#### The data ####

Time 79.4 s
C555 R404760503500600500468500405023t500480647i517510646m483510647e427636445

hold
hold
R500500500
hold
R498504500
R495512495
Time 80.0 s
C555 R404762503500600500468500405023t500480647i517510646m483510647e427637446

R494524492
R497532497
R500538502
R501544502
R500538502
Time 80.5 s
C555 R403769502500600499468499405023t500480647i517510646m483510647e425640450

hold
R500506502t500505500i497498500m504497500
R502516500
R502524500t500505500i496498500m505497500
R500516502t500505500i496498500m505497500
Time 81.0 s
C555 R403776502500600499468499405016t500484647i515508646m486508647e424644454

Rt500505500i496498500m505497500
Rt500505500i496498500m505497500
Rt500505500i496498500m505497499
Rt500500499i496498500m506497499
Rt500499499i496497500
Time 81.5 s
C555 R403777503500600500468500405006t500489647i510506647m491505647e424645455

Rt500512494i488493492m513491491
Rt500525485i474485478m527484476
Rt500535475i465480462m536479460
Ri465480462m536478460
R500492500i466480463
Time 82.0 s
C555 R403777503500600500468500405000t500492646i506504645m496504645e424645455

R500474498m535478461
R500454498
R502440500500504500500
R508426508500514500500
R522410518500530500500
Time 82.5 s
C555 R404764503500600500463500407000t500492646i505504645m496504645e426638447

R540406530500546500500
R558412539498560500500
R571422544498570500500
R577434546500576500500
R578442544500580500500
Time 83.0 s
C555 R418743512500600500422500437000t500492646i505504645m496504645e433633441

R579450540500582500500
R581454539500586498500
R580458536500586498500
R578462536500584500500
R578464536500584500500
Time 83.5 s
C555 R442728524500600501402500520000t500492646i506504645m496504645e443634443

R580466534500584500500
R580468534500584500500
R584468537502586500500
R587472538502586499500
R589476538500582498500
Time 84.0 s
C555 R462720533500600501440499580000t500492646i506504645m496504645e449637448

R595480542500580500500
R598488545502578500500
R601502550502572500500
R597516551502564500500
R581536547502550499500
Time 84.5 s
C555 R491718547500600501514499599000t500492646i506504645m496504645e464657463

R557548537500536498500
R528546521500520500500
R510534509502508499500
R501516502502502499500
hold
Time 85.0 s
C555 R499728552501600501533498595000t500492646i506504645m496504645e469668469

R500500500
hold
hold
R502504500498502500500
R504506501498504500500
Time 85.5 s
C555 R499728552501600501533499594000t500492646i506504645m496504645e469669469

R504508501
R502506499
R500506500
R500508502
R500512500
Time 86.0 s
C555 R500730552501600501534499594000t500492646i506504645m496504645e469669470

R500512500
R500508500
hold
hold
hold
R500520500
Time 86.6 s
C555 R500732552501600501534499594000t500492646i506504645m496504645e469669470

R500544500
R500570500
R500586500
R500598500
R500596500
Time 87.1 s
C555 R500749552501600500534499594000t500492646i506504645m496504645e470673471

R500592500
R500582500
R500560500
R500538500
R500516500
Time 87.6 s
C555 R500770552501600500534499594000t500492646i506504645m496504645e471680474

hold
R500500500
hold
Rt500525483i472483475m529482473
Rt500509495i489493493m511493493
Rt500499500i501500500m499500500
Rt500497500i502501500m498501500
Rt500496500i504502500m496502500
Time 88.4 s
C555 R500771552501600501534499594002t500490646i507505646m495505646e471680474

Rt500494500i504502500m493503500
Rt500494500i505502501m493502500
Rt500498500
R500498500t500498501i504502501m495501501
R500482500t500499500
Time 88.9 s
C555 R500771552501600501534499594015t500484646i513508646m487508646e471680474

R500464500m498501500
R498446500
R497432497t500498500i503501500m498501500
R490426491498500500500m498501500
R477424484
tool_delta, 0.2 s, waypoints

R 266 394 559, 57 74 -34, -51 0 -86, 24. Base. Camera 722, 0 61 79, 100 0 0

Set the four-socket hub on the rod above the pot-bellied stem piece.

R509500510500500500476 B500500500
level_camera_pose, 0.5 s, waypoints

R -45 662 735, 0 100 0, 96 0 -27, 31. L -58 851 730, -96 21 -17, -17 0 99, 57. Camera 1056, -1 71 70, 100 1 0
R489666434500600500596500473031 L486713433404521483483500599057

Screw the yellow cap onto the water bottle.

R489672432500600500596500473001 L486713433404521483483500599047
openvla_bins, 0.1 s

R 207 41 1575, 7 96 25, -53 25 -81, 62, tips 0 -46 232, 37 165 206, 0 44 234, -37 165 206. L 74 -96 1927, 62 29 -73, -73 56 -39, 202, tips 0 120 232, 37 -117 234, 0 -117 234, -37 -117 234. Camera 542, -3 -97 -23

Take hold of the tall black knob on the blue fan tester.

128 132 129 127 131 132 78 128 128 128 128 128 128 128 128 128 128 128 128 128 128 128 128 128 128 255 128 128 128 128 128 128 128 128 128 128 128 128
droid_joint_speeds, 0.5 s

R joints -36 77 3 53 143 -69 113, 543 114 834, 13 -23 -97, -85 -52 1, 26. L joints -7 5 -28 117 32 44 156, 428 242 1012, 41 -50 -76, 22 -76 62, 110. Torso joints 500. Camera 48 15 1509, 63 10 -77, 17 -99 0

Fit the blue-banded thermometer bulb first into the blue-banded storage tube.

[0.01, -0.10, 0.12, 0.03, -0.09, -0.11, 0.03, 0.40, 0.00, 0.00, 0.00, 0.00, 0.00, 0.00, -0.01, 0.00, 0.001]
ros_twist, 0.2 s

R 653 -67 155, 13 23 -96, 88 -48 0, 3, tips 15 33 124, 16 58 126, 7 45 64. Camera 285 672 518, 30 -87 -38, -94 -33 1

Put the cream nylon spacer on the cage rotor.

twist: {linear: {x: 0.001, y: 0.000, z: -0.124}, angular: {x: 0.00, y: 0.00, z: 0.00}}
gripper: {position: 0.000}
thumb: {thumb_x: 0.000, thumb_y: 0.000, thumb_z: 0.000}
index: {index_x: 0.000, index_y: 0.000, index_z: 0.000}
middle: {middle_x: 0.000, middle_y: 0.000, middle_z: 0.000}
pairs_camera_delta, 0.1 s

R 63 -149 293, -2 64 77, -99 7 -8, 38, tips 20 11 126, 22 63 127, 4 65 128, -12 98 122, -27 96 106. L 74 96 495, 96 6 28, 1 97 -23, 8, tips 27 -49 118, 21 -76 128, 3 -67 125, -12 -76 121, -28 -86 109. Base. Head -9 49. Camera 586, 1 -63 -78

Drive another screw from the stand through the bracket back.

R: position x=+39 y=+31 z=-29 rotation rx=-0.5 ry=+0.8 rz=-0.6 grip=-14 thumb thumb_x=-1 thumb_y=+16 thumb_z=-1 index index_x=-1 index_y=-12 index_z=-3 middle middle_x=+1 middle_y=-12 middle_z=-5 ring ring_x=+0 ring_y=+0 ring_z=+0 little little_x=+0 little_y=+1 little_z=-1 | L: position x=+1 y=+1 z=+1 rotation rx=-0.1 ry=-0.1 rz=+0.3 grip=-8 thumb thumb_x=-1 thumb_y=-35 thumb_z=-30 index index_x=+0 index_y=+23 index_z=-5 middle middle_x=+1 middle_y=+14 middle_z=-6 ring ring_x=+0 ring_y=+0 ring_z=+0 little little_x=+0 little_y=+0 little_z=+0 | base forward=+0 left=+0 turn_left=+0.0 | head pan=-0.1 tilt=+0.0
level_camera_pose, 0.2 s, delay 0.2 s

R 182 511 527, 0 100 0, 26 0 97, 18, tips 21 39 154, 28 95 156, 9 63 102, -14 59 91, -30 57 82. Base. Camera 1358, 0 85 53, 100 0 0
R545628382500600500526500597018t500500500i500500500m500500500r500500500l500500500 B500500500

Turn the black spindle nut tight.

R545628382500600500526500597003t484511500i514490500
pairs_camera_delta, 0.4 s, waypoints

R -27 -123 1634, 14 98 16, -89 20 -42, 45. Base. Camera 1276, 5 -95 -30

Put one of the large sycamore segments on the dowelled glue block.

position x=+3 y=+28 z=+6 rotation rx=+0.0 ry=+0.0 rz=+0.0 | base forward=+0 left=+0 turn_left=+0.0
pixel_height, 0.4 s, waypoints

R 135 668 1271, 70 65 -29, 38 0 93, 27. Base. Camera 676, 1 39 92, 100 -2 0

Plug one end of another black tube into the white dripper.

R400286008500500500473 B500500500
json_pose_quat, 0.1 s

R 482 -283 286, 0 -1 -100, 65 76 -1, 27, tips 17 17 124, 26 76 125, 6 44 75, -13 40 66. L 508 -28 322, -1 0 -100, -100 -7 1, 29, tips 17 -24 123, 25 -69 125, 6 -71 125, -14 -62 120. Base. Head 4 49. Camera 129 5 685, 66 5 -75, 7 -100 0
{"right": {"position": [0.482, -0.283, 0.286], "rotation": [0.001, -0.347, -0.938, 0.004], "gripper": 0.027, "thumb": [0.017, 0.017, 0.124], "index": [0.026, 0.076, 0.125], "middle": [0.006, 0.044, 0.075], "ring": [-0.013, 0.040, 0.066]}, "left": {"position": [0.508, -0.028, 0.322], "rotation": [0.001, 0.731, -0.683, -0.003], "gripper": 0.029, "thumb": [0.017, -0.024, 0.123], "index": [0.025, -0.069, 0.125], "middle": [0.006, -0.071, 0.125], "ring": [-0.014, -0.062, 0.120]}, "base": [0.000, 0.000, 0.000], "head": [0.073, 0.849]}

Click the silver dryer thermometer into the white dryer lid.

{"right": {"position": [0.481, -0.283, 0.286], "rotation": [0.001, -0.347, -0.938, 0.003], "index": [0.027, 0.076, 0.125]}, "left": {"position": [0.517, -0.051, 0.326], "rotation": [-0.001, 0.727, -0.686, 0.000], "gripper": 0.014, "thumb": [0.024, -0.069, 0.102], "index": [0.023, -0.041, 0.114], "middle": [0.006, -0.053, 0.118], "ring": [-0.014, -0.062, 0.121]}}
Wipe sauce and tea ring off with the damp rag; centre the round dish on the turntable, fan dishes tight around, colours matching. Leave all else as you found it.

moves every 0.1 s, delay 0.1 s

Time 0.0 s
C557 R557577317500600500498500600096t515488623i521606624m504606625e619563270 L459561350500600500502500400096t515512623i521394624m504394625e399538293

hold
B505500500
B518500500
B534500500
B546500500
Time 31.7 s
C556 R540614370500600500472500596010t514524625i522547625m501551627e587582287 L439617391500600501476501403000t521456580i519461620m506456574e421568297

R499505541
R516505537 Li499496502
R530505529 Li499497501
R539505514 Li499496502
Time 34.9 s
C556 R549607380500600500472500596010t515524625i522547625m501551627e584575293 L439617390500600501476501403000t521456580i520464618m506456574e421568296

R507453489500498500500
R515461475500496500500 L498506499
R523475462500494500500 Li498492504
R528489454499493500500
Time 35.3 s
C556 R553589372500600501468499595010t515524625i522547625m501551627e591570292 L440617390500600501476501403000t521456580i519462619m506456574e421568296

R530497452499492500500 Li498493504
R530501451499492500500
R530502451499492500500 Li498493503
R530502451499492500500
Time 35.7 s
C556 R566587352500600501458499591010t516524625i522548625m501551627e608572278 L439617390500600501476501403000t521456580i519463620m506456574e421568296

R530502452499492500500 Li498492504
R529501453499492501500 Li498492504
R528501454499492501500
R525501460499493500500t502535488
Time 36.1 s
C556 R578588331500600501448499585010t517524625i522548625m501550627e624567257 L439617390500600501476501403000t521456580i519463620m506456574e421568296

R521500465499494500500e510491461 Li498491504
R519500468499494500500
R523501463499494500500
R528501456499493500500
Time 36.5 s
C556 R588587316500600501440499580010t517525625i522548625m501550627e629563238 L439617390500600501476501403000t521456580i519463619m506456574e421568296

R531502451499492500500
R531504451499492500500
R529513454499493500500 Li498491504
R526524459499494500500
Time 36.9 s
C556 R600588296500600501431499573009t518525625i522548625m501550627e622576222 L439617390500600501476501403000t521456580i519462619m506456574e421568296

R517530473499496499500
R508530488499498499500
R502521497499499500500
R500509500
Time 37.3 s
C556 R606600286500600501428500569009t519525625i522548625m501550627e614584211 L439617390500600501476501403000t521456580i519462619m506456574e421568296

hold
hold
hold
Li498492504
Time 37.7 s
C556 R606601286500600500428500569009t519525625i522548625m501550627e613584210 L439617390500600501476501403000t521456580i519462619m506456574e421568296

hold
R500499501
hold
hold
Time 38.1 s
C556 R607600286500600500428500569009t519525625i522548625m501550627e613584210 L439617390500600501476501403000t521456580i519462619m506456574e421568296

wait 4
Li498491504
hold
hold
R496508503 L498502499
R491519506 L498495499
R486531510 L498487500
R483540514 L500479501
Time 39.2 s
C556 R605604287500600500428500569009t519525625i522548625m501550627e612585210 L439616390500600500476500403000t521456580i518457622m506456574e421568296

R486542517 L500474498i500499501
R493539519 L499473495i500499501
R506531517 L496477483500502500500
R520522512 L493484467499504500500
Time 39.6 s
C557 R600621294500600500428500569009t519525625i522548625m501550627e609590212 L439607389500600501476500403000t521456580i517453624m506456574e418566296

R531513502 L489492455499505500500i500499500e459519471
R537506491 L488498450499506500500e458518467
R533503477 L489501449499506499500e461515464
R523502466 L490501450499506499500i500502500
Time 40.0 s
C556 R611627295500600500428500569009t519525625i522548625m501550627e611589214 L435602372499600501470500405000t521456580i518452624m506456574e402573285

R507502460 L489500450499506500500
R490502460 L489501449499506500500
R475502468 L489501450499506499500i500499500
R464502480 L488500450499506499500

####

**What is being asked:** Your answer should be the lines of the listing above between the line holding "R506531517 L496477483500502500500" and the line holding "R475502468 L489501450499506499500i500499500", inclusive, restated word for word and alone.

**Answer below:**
R506531517 L496477483500502500500
R520522512 L493484467499504500500
Time 39.6 s
C557 R600621294500600500428500569009t519525625i522548625m501550627e609590212 L439607389500600501476500403000t521456580i517453624m506456574e418566296

R531513502 L489492455499505500500i500499500e459519471
R537506491 L488498450499506500500e458518467
R533503477 L489501449499506499500e461515464
R523502466 L490501450499506499500i500502500
Time 40.0 s
C556 R611627295500600500428500569009t519525625i522548625m501550627e611589214 L435602372499600501470500405000t521456580i518452624m506456574e402573285

R507502460 L489500450499506500500
R490502460 L489501449499506500500
R475502468 L489501450499506499500i500499500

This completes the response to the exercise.